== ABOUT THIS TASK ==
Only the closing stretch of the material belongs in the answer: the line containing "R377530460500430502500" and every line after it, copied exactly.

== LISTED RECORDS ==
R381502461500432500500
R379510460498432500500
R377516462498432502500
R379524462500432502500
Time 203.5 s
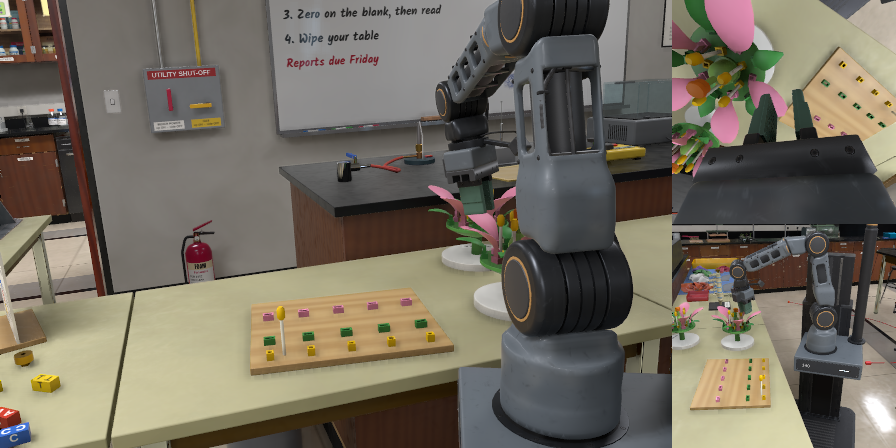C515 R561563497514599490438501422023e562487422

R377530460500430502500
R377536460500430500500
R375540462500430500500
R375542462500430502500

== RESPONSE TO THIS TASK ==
R377530460500430502500
R377536460500430500500
R375540462500430500500
R375542462500430502500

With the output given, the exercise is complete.